Samples made with the bootstrap method and its means distribution

231 Views Asked by At

So,can we state that sample means of bootstrap samples are distributed normally? And if no , how we can find confidence interval for mean of general distribution? I know that we can calculate 2.5 and 97.5 percentiles, but why mean of general distribution will be in it with 95% confidence?

1

There are 1 best solutions below

0
On BEST ANSWER

Suppose adults in your country have mean height 165cm with standard deviation 10cm and that heights are approximately normal.

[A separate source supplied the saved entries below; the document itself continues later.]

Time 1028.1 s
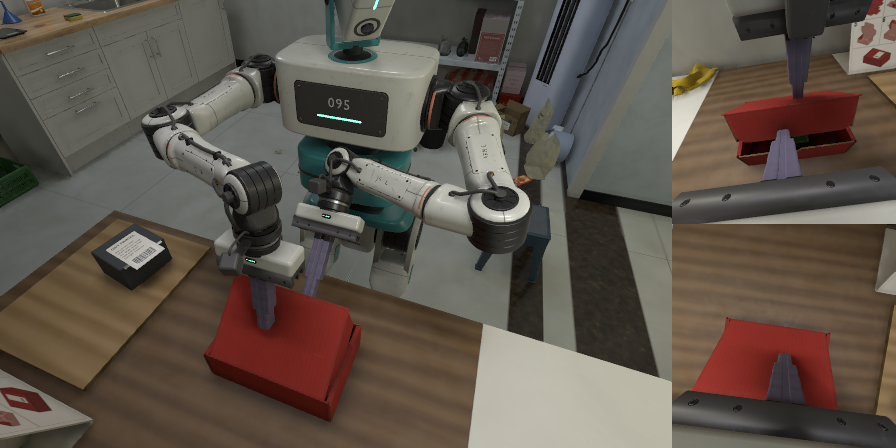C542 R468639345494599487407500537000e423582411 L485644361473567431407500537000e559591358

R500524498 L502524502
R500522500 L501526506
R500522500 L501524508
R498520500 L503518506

Now suppose you have a random sample of size $n=1000$ of adults and that their mean height is $\bar X = 164.725$ with standard deviation $S =10.362,$ as shown below. [Sampling and computation in R.]

set.seed(2020)
x = round(rnorm(1000, 165, 10))
mean(x);  sd(x)
[1] 164.725
[1] 10.36228

A standard 95% confidence interval assuming normal heights is of the form $\bar X \pm 1.96 S/\sqrt{n},$ where 1.96 cuts probability 0.025 from the upper tail of Student's t distribution with 999 degrees of freedom (very nearly normal). This computes to give the CI $(164,08, 165.37)$. Essentially, $n = 1000$ may give you a narrower CI than you need. Adults in the country average very nearly 164.7cm in height.

pm = c(-1,1)
164.725 + pm*1.96*sd(x)/sqrt(1000)
[1] 164.0827 165.3673

Based on this same sample, 95% nonparametric bootstrap CI using the quantile method does not specifically assume that heights are normally distributed. (However the 1000 subjects with heights in vector x were sampled from a normal population, and so inevitably contain some information about the normality of the sample.) The bootstrap CI is $(164.08, 165.36).$ It is essentially the same as the CI above from normal theory.

set.seed(821)
a.obs = mean(x)  # observed average
d.re = replicate(5000, mean(sample(x, 1000, rep=T))-a.obs)
LU = quantile(d.re, c(.975,.025))
a.obs - LU
   97.5%     2.5% 
 164.077 165.357 

At each of its 5000 steps, the bootstrap procedure 're-samples' (with replacement) 1000 heights from among the 1000 heights in the sample and finds how much the average of the re-sample differs from the sample x itself.

Re-samples are taken with replacement. It would make no sense to sample without replacement because a sample without replacement would just be a rearrangement of the original sample. The idea is that re-sampling give an idea how variable sample means of size 1000 from such a sample might be. The result is that these deviations are very consistent; they average about 0 and their standard deviation is only about $1/3$ of a cm. So it is not surprising that the bootstrap CI is quite narrow--even if not as narrow as the CI from normal theory.

mean(d.re)
[1] 0.0030026
sd(d.re)
[1] 0.323941

It is important to understand that 're-samples' from a sample provide no new information about the population.